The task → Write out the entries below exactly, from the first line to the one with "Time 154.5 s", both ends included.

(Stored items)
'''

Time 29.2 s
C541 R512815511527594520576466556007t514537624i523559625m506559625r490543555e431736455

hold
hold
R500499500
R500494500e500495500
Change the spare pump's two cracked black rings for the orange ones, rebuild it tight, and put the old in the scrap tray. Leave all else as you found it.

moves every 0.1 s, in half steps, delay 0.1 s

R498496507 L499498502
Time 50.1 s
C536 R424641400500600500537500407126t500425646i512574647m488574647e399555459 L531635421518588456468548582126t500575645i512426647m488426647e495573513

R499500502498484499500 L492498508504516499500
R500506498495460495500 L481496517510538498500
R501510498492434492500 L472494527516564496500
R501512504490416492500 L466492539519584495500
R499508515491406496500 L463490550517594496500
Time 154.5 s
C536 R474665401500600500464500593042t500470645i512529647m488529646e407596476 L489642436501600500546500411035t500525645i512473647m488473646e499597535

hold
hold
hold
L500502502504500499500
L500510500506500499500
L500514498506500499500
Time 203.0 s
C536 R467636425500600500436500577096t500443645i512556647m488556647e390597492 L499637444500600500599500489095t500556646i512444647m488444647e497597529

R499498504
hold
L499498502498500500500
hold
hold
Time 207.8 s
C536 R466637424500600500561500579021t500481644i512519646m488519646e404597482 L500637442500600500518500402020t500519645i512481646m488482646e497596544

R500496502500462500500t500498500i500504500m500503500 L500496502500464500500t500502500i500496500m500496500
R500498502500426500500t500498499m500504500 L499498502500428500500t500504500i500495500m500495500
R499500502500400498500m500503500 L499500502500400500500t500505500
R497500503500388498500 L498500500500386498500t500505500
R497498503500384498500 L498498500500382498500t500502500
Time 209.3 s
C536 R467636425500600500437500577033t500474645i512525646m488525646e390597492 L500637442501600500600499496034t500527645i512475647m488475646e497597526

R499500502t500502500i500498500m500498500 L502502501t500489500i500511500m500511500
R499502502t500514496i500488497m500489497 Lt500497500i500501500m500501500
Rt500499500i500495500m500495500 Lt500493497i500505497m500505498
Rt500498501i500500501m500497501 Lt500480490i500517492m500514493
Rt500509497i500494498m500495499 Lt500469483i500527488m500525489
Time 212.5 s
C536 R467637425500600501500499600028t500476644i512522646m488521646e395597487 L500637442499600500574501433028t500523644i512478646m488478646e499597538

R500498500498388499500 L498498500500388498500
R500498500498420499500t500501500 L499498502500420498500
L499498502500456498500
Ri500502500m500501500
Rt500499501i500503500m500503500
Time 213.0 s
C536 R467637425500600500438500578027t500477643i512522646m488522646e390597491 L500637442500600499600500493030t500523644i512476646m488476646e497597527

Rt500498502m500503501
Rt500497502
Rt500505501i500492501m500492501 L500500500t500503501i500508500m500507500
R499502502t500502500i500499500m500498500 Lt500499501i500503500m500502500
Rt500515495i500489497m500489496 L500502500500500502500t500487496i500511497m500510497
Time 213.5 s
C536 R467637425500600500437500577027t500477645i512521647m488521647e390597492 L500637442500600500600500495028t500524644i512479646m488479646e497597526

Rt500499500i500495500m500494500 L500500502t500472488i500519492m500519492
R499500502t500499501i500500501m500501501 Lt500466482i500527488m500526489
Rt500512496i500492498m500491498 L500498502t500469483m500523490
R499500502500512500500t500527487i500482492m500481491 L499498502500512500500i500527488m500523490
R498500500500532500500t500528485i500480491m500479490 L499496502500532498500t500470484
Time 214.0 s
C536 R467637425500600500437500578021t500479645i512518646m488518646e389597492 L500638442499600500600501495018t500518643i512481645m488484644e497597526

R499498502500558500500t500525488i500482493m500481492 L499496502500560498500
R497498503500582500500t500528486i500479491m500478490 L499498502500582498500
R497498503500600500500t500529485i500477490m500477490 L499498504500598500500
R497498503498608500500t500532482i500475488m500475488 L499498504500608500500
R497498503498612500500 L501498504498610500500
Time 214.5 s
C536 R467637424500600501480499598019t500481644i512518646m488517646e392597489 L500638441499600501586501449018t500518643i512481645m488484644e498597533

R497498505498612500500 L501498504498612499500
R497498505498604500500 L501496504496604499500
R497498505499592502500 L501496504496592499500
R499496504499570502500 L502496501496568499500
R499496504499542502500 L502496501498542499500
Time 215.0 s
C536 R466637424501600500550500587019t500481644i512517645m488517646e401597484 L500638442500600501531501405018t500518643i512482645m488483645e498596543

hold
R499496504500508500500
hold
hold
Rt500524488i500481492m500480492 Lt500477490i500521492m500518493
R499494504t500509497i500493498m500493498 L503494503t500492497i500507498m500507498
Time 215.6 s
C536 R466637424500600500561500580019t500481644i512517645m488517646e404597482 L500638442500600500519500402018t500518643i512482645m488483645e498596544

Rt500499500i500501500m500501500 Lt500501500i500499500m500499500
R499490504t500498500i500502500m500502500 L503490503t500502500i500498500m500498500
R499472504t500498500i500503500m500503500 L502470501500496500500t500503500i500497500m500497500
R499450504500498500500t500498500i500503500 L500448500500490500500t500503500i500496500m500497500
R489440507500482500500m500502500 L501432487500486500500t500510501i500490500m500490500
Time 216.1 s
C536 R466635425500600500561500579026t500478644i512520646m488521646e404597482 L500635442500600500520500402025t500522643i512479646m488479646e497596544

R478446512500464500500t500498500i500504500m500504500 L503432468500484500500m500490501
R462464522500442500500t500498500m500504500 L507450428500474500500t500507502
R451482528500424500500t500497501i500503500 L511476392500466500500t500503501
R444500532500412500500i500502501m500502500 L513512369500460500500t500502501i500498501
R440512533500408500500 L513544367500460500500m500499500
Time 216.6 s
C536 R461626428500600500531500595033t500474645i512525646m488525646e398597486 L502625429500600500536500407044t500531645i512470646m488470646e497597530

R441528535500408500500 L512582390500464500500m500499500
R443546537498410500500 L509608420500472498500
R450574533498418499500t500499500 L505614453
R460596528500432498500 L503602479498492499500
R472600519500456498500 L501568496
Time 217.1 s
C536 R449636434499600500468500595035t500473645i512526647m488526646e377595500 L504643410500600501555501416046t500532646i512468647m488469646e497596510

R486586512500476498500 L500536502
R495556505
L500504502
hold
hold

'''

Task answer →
Time 29.2 s
C541 R512815511527594520576466556007t514537624i523559625m506559625r490543555e431736455

hold
hold
R500499500
R500494500e500495500
Change the spare pump's two cracked black rings for the orange ones, rebuild it tight, and put the old in the scrap tray. Leave all else as you found it.

moves every 0.1 s, in half steps, delay 0.1 s

R498496507 L499498502
Time 50.1 s
C536 R424641400500600500537500407126t500425646i512574647m488574647e399555459 L531635421518588456468548582126t500575645i512426647m488426647e495573513

R499500502498484499500 L492498508504516499500
R500506498495460495500 L481496517510538498500
R501510498492434492500 L472494527516564496500
R501512504490416492500 L466492539519584495500
R499508515491406496500 L463490550517594496500
Time 154.5 s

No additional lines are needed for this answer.